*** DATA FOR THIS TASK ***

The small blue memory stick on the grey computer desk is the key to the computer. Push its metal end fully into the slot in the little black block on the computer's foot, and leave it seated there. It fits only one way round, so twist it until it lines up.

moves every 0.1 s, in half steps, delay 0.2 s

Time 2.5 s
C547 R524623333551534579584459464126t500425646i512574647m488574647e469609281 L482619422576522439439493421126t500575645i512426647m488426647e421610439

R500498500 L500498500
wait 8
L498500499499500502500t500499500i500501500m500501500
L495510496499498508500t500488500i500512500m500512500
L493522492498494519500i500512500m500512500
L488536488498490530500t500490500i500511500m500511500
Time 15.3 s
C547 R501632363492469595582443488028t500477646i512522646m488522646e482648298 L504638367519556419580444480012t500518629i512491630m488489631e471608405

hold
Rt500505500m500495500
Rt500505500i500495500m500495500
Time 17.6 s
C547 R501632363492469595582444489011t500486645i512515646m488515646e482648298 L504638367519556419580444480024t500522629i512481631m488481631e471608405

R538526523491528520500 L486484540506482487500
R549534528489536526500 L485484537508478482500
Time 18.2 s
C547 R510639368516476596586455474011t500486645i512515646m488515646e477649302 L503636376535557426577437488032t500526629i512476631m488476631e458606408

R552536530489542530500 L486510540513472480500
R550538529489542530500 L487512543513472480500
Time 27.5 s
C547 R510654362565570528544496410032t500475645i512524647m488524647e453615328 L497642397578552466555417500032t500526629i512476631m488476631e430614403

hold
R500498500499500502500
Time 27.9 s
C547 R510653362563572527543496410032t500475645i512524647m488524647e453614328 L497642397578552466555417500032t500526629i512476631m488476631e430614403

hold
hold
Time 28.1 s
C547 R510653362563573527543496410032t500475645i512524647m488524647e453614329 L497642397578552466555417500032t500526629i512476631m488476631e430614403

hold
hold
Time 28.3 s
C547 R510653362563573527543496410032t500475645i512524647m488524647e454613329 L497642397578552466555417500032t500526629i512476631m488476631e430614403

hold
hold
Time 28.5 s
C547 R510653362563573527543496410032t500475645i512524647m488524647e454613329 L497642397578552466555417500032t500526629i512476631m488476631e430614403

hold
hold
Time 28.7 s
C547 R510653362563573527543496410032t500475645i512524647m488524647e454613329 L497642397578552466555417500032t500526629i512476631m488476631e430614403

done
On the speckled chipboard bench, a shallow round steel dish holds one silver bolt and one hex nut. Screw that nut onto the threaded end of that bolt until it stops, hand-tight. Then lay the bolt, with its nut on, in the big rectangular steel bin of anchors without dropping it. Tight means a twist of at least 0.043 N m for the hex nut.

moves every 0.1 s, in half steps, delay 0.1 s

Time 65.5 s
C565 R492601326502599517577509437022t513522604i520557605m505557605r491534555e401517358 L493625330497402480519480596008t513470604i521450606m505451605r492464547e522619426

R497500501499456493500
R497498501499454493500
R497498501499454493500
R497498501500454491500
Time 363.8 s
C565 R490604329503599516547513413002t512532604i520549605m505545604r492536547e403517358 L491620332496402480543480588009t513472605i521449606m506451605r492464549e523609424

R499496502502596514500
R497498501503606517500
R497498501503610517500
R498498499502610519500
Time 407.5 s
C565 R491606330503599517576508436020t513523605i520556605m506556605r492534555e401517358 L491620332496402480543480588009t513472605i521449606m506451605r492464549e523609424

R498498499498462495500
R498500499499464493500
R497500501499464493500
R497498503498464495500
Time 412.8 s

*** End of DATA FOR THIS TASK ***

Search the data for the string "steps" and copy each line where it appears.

moves every 0.1 s, in half steps, delay 0.2 s
moves every 0.1 s, in half steps, delay 0.1 s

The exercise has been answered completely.